La main se rétracta comme si elle avait rencontré une épine, et une expression indescriptible traversa le visage de son propriétaire.

Il resta là un moment avant de tendre à nouveau la main pour lui saisir le poignet. Le pouls qu'il sentit au bout de ses doigts le fit froncer les sourcils.

Dans un état second, Shui Wu'er sentit son corps soulevé puis délicatement déposé dans une étreinte – large, chaleureuse et ferme, mais parfaitement ajustée. Une douce chaleur parcourut ses cheveux, avec une infinie tendresse.

Elle laissa échapper un léger gémissement, et un parfum masculin familier, frais et vivifiant s'échappa de ses narines.

La conscience la submergea comme un torrent, elle frissonna, le rêve s'estompa et la réalité la rattrapa.

Ses joues rosirent légèrement ; elle sentait clairement quelque chose.

C'est lui !

Elle n'osait pas ouvrir les yeux, n'osait rien faire, craignant que tout cela ne soit qu'une illusion.

Elle sentit soudain quelque chose de froid sur ses lèvres, et avant même qu'elle puisse s'en rendre compte, une pilule glissa dans sa bouche, et son cœur se serra.

« Avalez-le, c'est bon pour votre santé. » Une douce voix masculine lui frôla l'oreille.

Elle était stupéfaite.

« Avalez-le, ou je vous aiderai à l'avaler. »

On entendit un léger soupir, et elle obéit docilement à ce qu'on lui avait demandé.

Elle l'entendit soupirer. Un sentiment de tendresse l'envahit ; cet homme était quelqu'un sur qui tout le monde dans le monde des arts martiaux voulait pouvoir compter.

Après un moment de silence, une étreinte chaleureuse l'enveloppa de nouveau, doucement et tendrement, comme pour la fusionner avec elle-même.

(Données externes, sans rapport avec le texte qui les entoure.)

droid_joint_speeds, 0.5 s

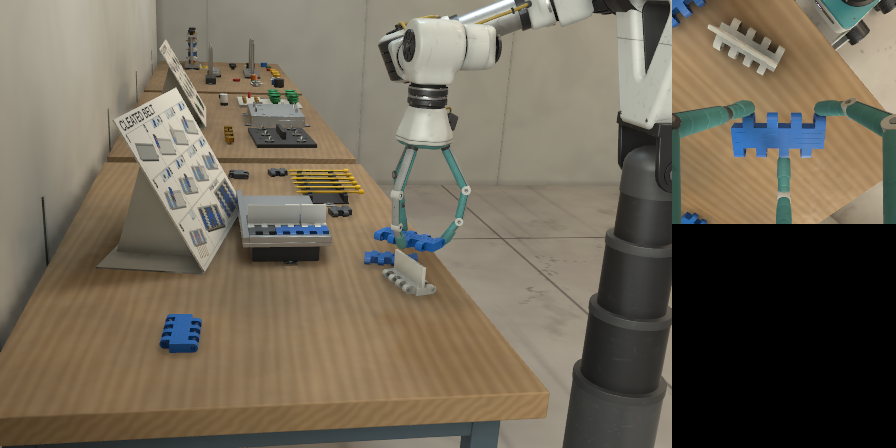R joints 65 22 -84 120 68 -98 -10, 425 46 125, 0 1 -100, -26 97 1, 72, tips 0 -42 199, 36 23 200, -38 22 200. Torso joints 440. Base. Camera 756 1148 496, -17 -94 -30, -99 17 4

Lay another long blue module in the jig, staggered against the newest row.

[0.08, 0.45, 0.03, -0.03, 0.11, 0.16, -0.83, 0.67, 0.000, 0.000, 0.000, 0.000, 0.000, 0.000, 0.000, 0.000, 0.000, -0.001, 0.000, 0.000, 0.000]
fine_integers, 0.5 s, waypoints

« Qu’est-ce que je suis censé faire de toi ? » murmura-t-il d’en haut.

Et elle, pressée contre sa poitrine, pouvait sentir les battements de son cœur plus clairement que jamais auparavant.

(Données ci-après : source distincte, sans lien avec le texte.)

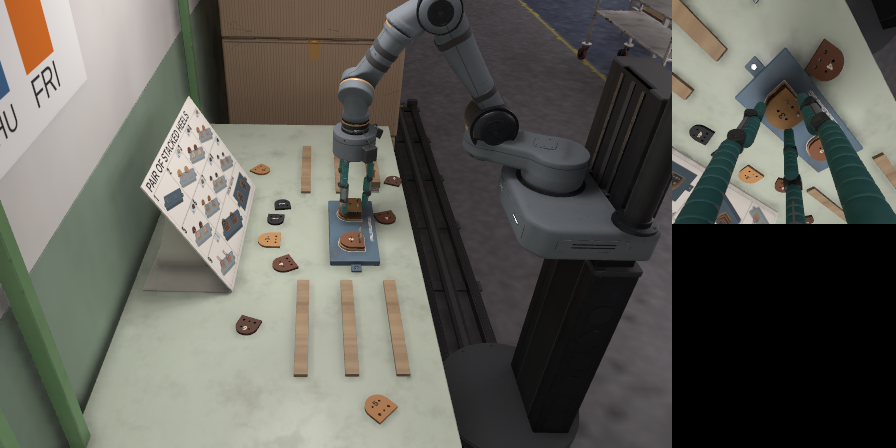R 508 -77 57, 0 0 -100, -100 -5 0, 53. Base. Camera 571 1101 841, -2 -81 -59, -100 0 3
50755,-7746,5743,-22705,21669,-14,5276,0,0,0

Les gens sont toujours plus audacieux dans le noir.

À ce moment précis, ils étaient très proches, et pourtant ils gardaient un silence tacite.

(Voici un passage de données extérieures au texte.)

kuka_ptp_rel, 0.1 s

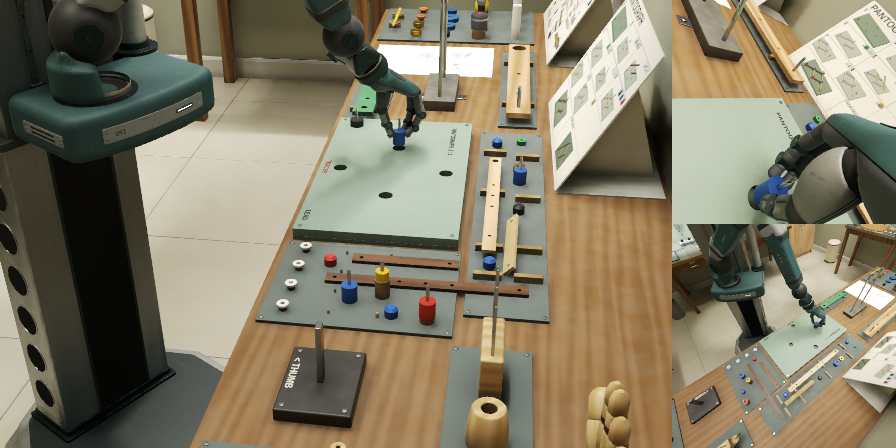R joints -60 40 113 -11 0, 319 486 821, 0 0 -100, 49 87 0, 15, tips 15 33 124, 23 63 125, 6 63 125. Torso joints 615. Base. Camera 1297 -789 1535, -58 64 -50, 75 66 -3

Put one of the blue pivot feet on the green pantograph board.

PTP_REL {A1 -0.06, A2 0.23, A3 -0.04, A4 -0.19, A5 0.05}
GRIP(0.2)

À cet instant, leurs cœurs battaient la chamade, et pourtant ils restaient aussi calmes que s'ils étaient seuls.

À cet instant, elle n'osait pas ouvrir les yeux, et lui n'osait pas révéler qu'elle était déjà réveillée. En un instant, comme si le glamour et le bruit s'étaient dissipés, quelque chose était sur le point d'éclore dans leurs cœurs.

Il s'avère que les pensées de l'autre étaient claires dans l'esprit de l'autre.

Il s'avère qu'elle n'était pas la seule à avoir les idées claires mais à ne pas oser les exprimer.

※ ※ ※

Ceux qui pénètrent dans la Vallée des Cent Questions pour y chercher de l'aide médicale doivent se poser une centaine de questions.

Il n'y a pas d'autre explication que le chemin menant à la Vallée des Cent Questions est le plus complexe et le plus tortueux au monde, un chemin que même les dieux et les fantômes ne peuvent emprunter. La légende raconte qu'il y a des centaines d'années, Nanxingzi, descendant de Guiguzi à la 179e génération, y installa un piège, emprisonnant trois mille soldats d'élite de Yuwen Huaji à la fin de la dynastie Sui. Aucun n'y survécut. Au fil des siècles, le piège fut détruit et transformé en cette vallée.